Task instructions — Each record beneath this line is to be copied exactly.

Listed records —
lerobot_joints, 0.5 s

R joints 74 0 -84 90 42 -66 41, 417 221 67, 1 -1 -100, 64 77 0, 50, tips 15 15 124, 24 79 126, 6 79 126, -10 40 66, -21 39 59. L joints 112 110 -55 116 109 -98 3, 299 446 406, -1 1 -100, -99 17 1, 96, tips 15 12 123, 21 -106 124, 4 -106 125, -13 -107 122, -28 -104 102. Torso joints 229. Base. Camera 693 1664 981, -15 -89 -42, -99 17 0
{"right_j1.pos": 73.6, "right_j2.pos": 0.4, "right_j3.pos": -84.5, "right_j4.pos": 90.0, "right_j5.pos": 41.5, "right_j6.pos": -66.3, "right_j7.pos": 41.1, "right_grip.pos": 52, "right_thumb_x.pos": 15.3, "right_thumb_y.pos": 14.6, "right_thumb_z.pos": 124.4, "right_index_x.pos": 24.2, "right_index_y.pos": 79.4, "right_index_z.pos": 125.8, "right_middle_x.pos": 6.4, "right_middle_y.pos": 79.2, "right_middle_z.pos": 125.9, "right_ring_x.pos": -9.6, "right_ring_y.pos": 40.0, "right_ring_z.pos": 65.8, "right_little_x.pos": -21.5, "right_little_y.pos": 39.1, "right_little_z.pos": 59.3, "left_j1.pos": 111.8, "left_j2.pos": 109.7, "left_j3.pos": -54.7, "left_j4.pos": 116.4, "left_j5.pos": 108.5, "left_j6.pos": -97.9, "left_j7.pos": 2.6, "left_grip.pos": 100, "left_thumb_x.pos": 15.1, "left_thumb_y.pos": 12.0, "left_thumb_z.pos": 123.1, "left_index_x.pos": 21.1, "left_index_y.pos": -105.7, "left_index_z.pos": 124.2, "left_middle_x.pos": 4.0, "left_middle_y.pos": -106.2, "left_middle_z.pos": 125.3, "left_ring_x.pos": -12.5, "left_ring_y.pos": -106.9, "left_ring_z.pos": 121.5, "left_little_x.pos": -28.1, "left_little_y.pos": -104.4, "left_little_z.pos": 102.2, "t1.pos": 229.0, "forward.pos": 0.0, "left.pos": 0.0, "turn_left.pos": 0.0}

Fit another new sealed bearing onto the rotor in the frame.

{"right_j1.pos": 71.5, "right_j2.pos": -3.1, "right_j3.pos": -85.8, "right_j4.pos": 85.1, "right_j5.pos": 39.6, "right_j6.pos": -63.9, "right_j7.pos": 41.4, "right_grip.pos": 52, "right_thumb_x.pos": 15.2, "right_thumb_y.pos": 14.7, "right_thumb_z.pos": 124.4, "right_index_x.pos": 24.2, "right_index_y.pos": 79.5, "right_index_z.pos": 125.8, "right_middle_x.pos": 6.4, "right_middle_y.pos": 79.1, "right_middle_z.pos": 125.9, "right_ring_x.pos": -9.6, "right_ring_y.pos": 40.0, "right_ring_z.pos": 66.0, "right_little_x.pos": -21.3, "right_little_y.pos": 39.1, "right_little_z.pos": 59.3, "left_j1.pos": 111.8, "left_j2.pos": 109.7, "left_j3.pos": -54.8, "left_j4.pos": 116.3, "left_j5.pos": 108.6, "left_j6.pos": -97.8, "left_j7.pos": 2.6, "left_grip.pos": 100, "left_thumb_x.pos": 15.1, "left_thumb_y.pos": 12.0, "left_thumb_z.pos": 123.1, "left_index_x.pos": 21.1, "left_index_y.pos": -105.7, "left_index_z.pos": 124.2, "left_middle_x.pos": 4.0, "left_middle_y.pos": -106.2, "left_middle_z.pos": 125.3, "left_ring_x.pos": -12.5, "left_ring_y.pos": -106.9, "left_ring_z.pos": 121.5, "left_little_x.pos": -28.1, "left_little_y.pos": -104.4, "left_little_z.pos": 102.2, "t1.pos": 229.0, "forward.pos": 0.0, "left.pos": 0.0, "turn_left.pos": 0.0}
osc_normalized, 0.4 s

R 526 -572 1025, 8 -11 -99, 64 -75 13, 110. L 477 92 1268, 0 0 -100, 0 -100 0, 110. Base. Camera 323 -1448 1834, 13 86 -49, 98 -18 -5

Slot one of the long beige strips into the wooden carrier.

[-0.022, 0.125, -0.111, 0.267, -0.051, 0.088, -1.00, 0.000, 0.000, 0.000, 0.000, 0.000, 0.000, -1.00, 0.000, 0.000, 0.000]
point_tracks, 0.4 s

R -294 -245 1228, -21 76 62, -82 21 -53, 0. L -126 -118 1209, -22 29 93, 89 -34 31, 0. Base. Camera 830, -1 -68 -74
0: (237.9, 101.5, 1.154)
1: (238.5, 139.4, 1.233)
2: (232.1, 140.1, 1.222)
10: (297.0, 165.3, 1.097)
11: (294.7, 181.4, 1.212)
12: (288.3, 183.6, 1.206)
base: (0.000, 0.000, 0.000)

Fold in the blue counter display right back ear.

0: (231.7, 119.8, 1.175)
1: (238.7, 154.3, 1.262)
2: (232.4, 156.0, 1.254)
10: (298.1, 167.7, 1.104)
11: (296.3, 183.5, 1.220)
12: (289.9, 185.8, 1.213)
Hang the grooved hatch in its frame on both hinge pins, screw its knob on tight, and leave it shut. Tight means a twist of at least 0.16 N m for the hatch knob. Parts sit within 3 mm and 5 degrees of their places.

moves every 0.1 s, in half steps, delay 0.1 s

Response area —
lerobot_joints, 0.5 s

R joints 74 0 -84 90 42 -66 41, 417 221 67, 1 -1 -100, 64 77 0, 50, tips 15 15 124, 24 79 126, 6 79 126, -10 40 66, -21 39 59. L joints 112 110 -55 116 109 -98 3, 299 446 406, -1 1 -100, -99 17 1, 96, tips 15 12 123, 21 -106 124, 4 -106 125, -13 -107 122, -28 -104 102. Torso joints 229. Base. Camera 693 1664 981, -15 -89 -42, -99 17 0
{"right_j1.pos": 73.6, "right_j2.pos": 0.4, "right_j3.pos": -84.5, "right_j4.pos": 90.0, "right_j5.pos": 41.5, "right_j6.pos": -66.3, "right_j7.pos": 41.1, "right_grip.pos": 52, "right_thumb_x.pos": 15.3, "right_thumb_y.pos": 14.6, "right_thumb_z.pos": 124.4, "right_index_x.pos": 24.2, "right_index_y.pos": 79.4, "right_index_z.pos": 125.8, "right_middle_x.pos": 6.4, "right_middle_y.pos": 79.2, "right_middle_z.pos": 125.9, "right_ring_x.pos": -9.6, "right_ring_y.pos": 40.0, "right_ring_z.pos": 65.8, "right_little_x.pos": -21.5, "right_little_y.pos": 39.1, "right_little_z.pos": 59.3, "left_j1.pos": 111.8, "left_j2.pos": 109.7, "left_j3.pos": -54.7, "left_j4.pos": 116.4, "left_j5.pos": 108.5, "left_j6.pos": -97.9, "left_j7.pos": 2.6, "left_grip.pos": 100, "left_thumb_x.pos": 15.1, "left_thumb_y.pos": 12.0, "left_thumb_z.pos": 123.1, "left_index_x.pos": 21.1, "left_index_y.pos": -105.7, "left_index_z.pos": 124.2, "left_middle_x.pos": 4.0, "left_middle_y.pos": -106.2, "left_middle_z.pos": 125.3, "left_ring_x.pos": -12.5, "left_ring_y.pos": -106.9, "left_ring_z.pos": 121.5, "left_little_x.pos": -28.1, "left_little_y.pos": -104.4, "left_little_z.pos": 102.2, "t1.pos": 229.0, "forward.pos": 0.0, "left.pos": 0.0, "turn_left.pos": 0.0}

Fit another new sealed bearing onto the rotor in the frame.

{"right_j1.pos": 71.5, "right_j2.pos": -3.1, "right_j3.pos": -85.8, "right_j4.pos": 85.1, "right_j5.pos": 39.6, "right_j6.pos": -63.9, "right_j7.pos": 41.4, "right_grip.pos": 52, "right_thumb_x.pos": 15.2, "right_thumb_y.pos": 14.7, "right_thumb_z.pos": 124.4, "right_index_x.pos": 24.2, "right_index_y.pos": 79.5, "right_index_z.pos": 125.8, "right_middle_x.pos": 6.4, "right_middle_y.pos": 79.1, "right_middle_z.pos": 125.9, "right_ring_x.pos": -9.6, "right_ring_y.pos": 40.0, "right_ring_z.pos": 66.0, "right_little_x.pos": -21.3, "right_little_y.pos": 39.1, "right_little_z.pos": 59.3, "left_j1.pos": 111.8, "left_j2.pos": 109.7, "left_j3.pos": -54.8, "left_j4.pos": 116.3, "left_j5.pos": 108.6, "left_j6.pos": -97.8, "left_j7.pos": 2.6, "left_grip.pos": 100, "left_thumb_x.pos": 15.1, "left_thumb_y.pos": 12.0, "left_thumb_z.pos": 123.1, "left_index_x.pos": 21.1, "left_index_y.pos": -105.7, "left_index_z.pos": 124.2, "left_middle_x.pos": 4.0, "left_middle_y.pos": -106.2, "left_middle_z.pos": 125.3, "left_ring_x.pos": -12.5, "left_ring_y.pos": -106.9, "left_ring_z.pos": 121.5, "left_little_x.pos": -28.1, "left_little_y.pos": -104.4, "left_little_z.pos": 102.2, "t1.pos": 229.0, "forward.pos": 0.0, "left.pos": 0.0, "turn_left.pos": 0.0}
osc_normalized, 0.4 s

R 526 -572 1025, 8 -11 -99, 64 -75 13, 110. L 477 92 1268, 0 0 -100, 0 -100 0, 110. Base. Camera 323 -1448 1834, 13 86 -49, 98 -18 -5

Slot one of the long beige strips into the wooden carrier.

[-0.022, 0.125, -0.111, 0.267, -0.051, 0.088, -1.00, 0.000, 0.000, 0.000, 0.000, 0.000, 0.000, -1.00, 0.000, 0.000, 0.000]
point_tracks, 0.4 s

R -294 -245 1228, -21 76 62, -82 21 -53, 0. L -126 -118 1209, -22 29 93, 89 -34 31, 0. Base. Camera 830, -1 -68 -74
0: (237.9, 101.5, 1.154)
1: (238.5, 139.4, 1.233)
2: (232.1, 140.1, 1.222)
10: (297.0, 165.3, 1.097)
11: (294.7, 181.4, 1.212)
12: (288.3, 183.6, 1.206)
base: (0.000, 0.000, 0.000)

Fold in the blue counter display right back ear.

0: (231.7, 119.8, 1.175)
1: (238.7, 154.3, 1.262)
2: (232.4, 156.0, 1.254)
10: (298.1, 167.7, 1.104)
11: (296.3, 183.5, 1.220)
12: (289.9, 185.8, 1.213)
Hang the grooved hatch in its frame on both hinge pins, screw its knob on tight, and leave it shut. Tight means a twist of at least 0.16 N m for the hatch knob. Parts sit within 3 mm and 5 degrees of their places.

moves every 0.1 s, in half steps, delay 0.1 s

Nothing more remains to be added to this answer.